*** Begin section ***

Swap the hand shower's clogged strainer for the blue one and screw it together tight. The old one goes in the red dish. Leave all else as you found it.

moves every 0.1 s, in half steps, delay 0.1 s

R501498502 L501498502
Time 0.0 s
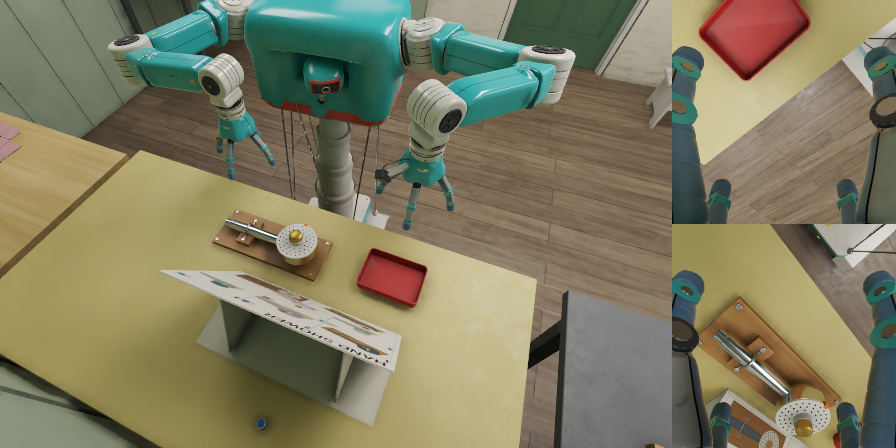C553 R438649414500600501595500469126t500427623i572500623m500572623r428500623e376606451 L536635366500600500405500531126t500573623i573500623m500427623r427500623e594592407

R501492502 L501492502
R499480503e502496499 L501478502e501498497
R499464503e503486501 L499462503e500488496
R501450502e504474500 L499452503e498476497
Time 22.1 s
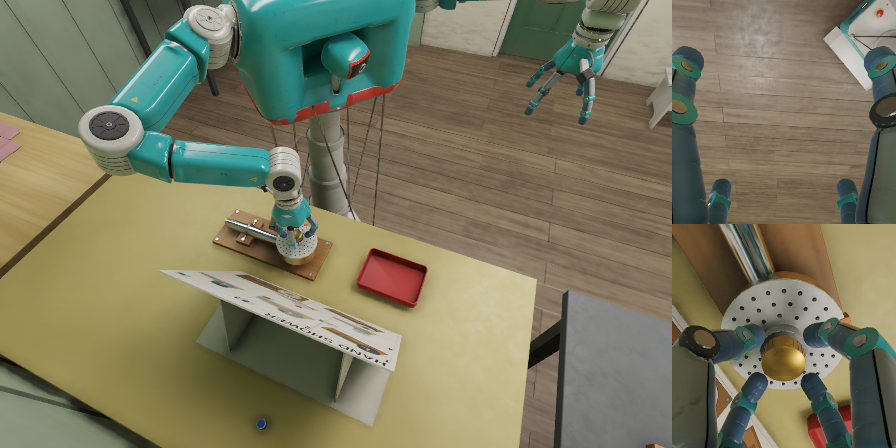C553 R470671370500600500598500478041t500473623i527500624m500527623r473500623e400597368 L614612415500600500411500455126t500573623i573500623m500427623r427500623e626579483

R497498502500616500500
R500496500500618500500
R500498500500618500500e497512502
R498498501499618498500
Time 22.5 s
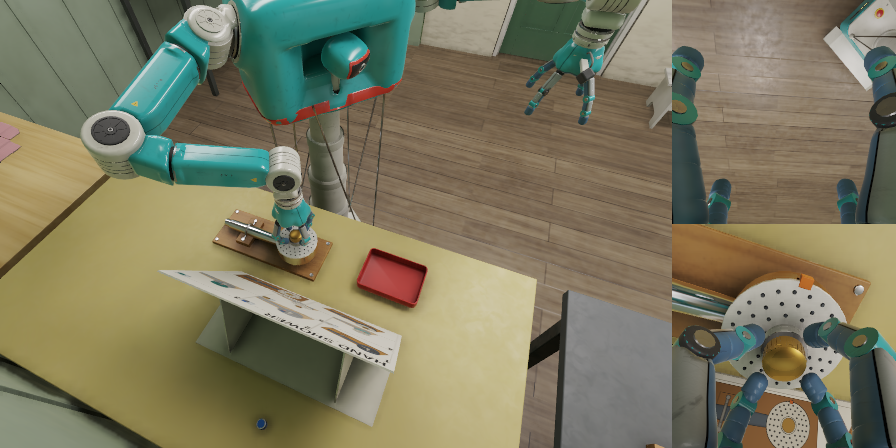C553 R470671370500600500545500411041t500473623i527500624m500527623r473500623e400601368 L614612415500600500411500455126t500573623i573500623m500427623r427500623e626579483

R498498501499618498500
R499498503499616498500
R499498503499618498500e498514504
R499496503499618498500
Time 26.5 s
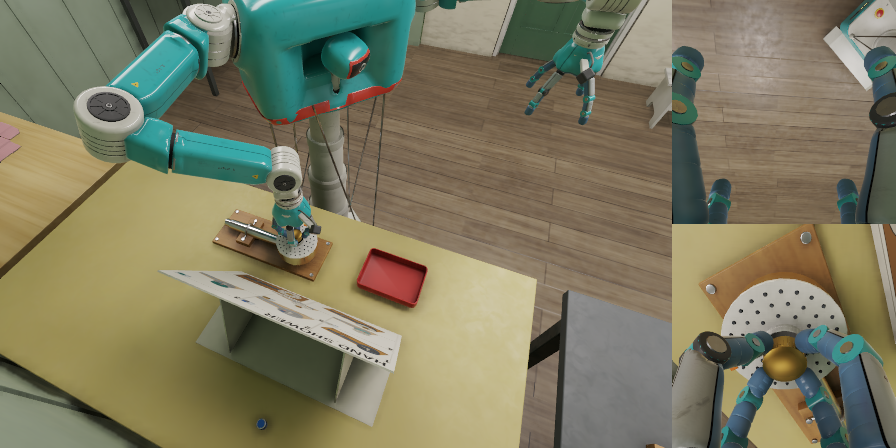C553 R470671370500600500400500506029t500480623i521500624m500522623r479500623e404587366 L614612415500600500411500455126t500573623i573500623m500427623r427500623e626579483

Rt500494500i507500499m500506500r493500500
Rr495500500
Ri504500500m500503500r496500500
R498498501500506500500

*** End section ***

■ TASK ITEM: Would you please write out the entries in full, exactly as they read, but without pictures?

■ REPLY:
Swap the hand shower's clogged strainer for the blue one and screw it together tight. The old one goes in the red dish. Leave all else as you found it.

moves every 0.1 s, in half steps, delay 0.1 s

R501498502 L501498502
Time 0.0 s
C553 R438649414500600501595500469126t500427623i572500623m500572623r428500623e376606451 L536635366500600500405500531126t500573623i573500623m500427623r427500623e594592407

R501492502 L501492502
R499480503e502496499 L501478502e501498497
R499464503e503486501 L499462503e500488496
R501450502e504474500 L499452503e498476497
Time 22.1 s
C553 R470671370500600500598500478041t500473623i527500624m500527623r473500623e400597368 L614612415500600500411500455126t500573623i573500623m500427623r427500623e626579483

R497498502500616500500
R500496500500618500500
R500498500500618500500e497512502
R498498501499618498500
Time 22.5 s
C553 R470671370500600500545500411041t500473623i527500624m500527623r473500623e400601368 L614612415500600500411500455126t500573623i573500623m500427623r427500623e626579483

R498498501499618498500
R499498503499616498500
R499498503499618498500e498514504
R499496503499618498500
Time 26.5 s
C553 R470671370500600500400500506029t500480623i521500624m500522623r479500623e404587366 L614612415500600500411500455126t500573623i573500623m500427623r427500623e626579483

Rt500494500i507500499m500506500r493500500
Rr495500500
Ri504500500m500503500r496500500
R498498501500506500500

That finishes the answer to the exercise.